In [1]:
%matplotlib inline
%config InlineBackend.figure_format = "retina"
from __future__ import print_function
from matplotlib import rcParams
rcParams["savefig.dpi"] = 100
rcParams["figure.dpi"] = 100
rcParams["font.size"] = 20
In [2]:
import george
george.__version__
Out[2]:
It can be useful to model a dataset using a mixture of GPs. For example, the data might have both systematic effects and a physical signal that can be modeled using a GP. I konw of a few examples where this method has been used in the context of time series analysis for the discovery of transiting exoplanets (for example, Aigrain et al. 2016 and Luger et al. 2016), but I'm sure that these aren't the earliest references. The idea is pretty simple: if your model is a mixture of two GPs (with covariance matrices $K_1$ and $K_2$ respectively), this is equivalent to a single GP where the kernel is the sum of two kernels, one for each component ($K = K_1 + K_2$). In this case, the equation for the predictive mean conditioned on a dataset $\boldsymbol{y}$ is
$$ \boldsymbol{\mu} = (K_1 + K_2)\,(K_1 + K_2 + N)^{-1} \, \boldsymbol{y} $$where $N$ is the (possibly diagonal) matrix describing the measurement uncertainties.
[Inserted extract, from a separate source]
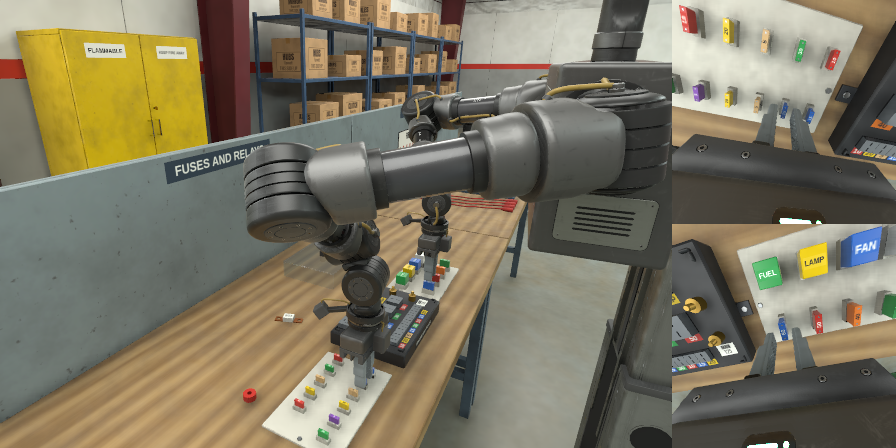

It turns out that the equation for computing the predictive mean for component 1 is simply
$$ \boldsymbol{\mu}_1 = K_1\,(K_1 + K_2 + N)^{-1} \, \boldsymbol{y} $$and the equivalent expression can be written for component 2.
This can be implemented in george using the new kernel
keyword argument in the predict
method.
To demonstrate this, let's start by generating a synthetic dataset.
Component 1 is a systematic signal that depends on two input parameters ($t$ and $\theta$ following Aigrain) and component 2 is a quasiperiodic oscillation that is the target of our analysis.
In [3]:
import numpy as np
import matplotlib.pyplot as plt
from george import kernels
np.random.seed(42)
N = 256
t = np.sort(np.random.uniform(0, 10, N))
theta = np.random.uniform(-np.pi, np.pi, N)
X = np.vstack((t, theta)).T
yerr = np.random.uniform(0.05, 0.25, N)
kernel1 = 2.0 * kernels.Matern32Kernel([5.0, 0.5], ndim=2)
kernel2 = 2.0 * kernels.ExpSine2Kernel(gamma=10.0, log_period=np.log(5.), ndim=2, axes=0)
kernel2 *= kernels.ExpSquaredKernel([15.0], ndim=2, axes=0)
kernel = kernel1 + kernel2
gp = george.GP(kernel)
y = gp.sample(X)
y += yerr * np.random.randn(N)
gp.compute(X, yerr)
plt.errorbar(t, y, yerr=yerr, fmt=".k", capsize=0)
plt.ylim(-6.5, 6.5)
plt.xlim(0, 10)
plt.xlabel("t")
plt.ylabel("y");
The physical (oscillatory) component is not obvious in this dataset because it is swamped by the systematics. Now, we'll find the maximum likelihood hyperparameters by numerically minimizing the negative log-likelihood function.
In [4]:
from scipy.optimize import minimize
def nll(params):
gp.set_parameter_vector(params)
l = gp.log_likelihood(y, quiet=True)
g = gp.grad_log_likelihood(y, quiet=True)
return -l, -g
params = gp.get_parameter_vector()
params += 0.05*np.random.randn(len(params))
soln = minimize(nll, params, jac=True)
gp.set_parameter_vector(soln.x)
print(soln.success, soln.x)
Now let's use the trick from above to compute the prediction of component 1 and remove it to see the periodic signal.
In [5]:
# Compute the predictive means - note the "kernel" argument
mu1 = gp.predict(y, X, return_cov=False, kernel=kernel1)
mu2 = gp.predict(y, X, return_cov=False, kernel=kernel2)
plt.plot(t, y, ".k", mec="none", alpha=0.3)
plt.plot(t, y - mu1, ".k")
plt.plot(t, mu2)
plt.ylim(-6.5, 6.5)
plt.xlim(0, 10)
plt.xlabel("t")
plt.ylabel("y");
In this plot, the original dataset is plotted in light gray points and the "de-trended" data with component 1 removed is plotted as black points. The prediction of the GP model for component 2 is shown as a blue line.
In [ ]: